Linear Neural Networks with cross-entropy loss. This is a simple 11 layer model that uses 5 linear layers and 6 non-linear activation layers to solve this multi-classification task. It had a training accuracy of 87.9%, and a test accuracy of actually 88.1%. Very consistent performance, especially given that it was only trained over 3 epochs (roughly a minute run-time on a 2021 MacBook Pro).

We then chose to include both of these models into our application, and also implemented GUI (which was very non-trivial - we received extensive help from the mentors in our selection of PyQt as our ultimate platform for coding the GUI).

Challenges we ran into

Big Data! Our dataset initially was nearly 6 GB unzipped, and it was very difficult to work with, even with traditional tools like Excel. We ended up having to use juypter notebooks, combined with the power of pandas to select roughly a million entries, and make it more manageable. If the data had been too much bigger, it’s entirely possible the difficulty of working wit the data would increase to the point we would have to turn to a more powerful computer to work with it.

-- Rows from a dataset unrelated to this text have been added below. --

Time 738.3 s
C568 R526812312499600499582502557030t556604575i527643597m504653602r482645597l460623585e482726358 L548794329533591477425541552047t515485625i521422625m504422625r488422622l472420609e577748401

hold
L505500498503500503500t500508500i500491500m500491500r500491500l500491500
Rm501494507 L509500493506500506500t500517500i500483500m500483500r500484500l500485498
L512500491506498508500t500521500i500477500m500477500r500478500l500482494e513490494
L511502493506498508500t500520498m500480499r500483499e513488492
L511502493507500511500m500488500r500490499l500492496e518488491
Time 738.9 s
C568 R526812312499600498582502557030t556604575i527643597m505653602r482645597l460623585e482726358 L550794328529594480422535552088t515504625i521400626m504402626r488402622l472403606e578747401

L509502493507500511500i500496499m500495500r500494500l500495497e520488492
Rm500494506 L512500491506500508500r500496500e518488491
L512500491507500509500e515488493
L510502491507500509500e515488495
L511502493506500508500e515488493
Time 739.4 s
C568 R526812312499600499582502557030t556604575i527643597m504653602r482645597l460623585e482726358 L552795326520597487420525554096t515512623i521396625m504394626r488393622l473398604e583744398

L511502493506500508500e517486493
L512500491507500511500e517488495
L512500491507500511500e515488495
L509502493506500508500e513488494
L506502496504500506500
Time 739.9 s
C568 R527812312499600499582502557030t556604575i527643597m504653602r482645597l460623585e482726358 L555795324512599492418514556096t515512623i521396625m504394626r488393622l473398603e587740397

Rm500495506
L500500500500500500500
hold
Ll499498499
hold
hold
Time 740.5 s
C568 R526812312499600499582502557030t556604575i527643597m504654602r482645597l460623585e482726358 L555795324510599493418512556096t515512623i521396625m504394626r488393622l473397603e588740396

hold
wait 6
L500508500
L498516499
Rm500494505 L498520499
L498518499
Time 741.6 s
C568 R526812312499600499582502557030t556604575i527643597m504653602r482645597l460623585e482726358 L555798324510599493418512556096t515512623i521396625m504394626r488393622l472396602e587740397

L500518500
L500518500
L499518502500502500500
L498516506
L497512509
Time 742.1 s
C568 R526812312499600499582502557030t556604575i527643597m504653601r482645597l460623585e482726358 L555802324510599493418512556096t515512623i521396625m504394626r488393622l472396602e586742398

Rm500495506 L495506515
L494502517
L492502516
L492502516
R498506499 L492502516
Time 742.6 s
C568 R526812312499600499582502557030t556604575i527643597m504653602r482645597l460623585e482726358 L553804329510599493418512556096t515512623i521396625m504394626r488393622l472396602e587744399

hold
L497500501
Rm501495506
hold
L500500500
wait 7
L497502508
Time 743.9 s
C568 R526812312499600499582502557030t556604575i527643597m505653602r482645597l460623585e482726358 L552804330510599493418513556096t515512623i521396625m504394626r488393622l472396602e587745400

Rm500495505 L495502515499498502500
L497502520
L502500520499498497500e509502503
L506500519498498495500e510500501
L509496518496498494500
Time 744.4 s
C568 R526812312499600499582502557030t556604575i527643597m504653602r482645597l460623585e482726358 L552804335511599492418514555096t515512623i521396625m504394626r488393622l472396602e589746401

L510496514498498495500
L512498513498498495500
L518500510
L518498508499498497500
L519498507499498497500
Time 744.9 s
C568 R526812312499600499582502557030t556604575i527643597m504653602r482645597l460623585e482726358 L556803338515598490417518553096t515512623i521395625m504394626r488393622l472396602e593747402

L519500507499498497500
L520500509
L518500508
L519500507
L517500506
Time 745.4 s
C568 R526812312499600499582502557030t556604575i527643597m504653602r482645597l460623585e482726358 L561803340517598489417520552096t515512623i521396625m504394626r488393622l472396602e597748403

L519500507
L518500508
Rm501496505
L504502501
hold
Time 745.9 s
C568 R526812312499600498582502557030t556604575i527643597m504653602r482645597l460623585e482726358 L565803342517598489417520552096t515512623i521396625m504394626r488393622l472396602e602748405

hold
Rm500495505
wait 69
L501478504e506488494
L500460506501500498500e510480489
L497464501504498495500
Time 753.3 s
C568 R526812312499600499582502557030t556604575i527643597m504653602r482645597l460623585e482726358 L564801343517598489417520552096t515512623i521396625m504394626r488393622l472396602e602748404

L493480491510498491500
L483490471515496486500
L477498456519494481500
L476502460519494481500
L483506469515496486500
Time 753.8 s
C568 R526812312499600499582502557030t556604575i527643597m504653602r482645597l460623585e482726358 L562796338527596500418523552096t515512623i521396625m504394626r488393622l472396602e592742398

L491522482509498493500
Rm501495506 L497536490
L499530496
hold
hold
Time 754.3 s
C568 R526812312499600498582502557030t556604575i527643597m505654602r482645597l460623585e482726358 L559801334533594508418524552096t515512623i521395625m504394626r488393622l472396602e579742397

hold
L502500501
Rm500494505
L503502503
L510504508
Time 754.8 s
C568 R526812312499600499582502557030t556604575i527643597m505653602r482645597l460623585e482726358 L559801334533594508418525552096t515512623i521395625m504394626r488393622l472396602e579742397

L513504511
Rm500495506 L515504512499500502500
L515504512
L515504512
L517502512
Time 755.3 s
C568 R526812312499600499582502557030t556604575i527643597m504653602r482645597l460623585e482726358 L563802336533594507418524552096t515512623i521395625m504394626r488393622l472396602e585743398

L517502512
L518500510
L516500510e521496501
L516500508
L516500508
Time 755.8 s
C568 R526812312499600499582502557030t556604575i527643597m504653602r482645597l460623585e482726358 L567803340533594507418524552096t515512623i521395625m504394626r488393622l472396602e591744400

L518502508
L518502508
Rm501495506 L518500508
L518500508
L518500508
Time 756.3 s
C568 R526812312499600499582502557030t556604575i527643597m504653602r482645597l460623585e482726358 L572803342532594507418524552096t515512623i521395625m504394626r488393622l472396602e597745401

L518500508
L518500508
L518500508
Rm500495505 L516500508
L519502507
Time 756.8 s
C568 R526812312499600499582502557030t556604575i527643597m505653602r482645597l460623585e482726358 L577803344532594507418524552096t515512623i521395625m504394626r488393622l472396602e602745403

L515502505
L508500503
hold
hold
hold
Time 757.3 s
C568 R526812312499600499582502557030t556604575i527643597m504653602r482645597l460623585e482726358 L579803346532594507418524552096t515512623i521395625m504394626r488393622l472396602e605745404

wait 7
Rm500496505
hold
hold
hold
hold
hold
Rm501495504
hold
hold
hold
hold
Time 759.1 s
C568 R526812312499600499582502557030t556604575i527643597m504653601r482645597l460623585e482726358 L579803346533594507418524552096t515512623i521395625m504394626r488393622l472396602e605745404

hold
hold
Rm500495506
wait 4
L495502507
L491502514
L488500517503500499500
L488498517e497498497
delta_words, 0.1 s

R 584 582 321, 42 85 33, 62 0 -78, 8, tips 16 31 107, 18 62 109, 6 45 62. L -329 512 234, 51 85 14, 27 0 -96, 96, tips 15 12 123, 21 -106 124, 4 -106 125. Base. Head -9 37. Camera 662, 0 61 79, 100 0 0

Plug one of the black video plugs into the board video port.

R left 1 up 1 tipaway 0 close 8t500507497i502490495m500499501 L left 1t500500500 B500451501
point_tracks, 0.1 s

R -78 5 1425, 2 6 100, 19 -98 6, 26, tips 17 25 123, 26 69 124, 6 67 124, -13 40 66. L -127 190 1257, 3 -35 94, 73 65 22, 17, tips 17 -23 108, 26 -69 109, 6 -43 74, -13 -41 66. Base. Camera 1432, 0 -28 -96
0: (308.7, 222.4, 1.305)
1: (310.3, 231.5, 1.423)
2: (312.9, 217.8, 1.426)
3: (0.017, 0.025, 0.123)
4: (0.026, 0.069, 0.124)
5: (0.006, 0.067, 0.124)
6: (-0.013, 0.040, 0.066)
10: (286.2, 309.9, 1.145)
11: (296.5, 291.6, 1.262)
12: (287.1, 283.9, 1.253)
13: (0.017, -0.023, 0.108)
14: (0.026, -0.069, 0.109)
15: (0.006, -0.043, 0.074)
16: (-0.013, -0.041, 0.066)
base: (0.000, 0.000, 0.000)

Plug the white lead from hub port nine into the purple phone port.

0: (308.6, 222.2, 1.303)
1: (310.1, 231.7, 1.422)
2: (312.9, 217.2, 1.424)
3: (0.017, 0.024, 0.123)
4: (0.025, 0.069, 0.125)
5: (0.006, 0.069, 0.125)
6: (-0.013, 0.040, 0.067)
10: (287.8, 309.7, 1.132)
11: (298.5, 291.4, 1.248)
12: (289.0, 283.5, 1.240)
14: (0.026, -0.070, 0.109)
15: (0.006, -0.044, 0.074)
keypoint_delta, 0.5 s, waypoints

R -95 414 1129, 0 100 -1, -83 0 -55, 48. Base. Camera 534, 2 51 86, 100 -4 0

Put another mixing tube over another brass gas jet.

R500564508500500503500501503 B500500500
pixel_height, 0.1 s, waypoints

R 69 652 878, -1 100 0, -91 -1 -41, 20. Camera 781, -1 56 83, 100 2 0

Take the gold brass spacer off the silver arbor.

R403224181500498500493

Another major issue was regarding the treatment of the distribution of NaN values across all examples. We first considered passing NaNs as zeros, but thought it would make more sense to fit the distribution across the existing values for each individual feature by averaging the existing feature values and passing that in place of all NaNs. There was considerable effort on filling in NaNs with a more systematic approach with Random Forest algorithm but did not have time to complete this implementation.

Accomplishments that we're proud of

I think we are proud of understanding several different models. We managed to operate under high-pressure and tight deadlines. We also managed to learn and work flexibly as a team, which I think was very helpful, especially as we became more and more sleep-deprived as the competition went on.

Regardless of the outcome, we truly appreciate the difficulty, but also usefulness and coolness of data science and machine learning, and its enormous potential to create useful application for others.

What we learned

We learned a lot about Qt front-end development, among other things. For example, we learned that data cleaning is a non-trivial task, and that pandas is a very flexible tool for handling errors we didn’t necessarily expect, like the difficulty of “NaN” cells versus empty cells, and how these situations would have to be edited separately.

We also learned a lot about different types of models, and once again realized the difficulty that goes into truly participating in a hackathon. We also learned of course a lot about models, how they work, how to actually implement them, and just garnered a lot of extra experience.

What's next for Local Life Loans

We plan on continuing the development of our application via optimizing our UI. Notably we would like to be able to fluidly change between available models, add to our model repository. Of course, we would like to do other things like increase model complexity, fine-tune models further, and possibly include more user flexibility on what they must input to get a prediction, and so on and so forth. There are many ways this application can be improved, but we believe the potential is enormous.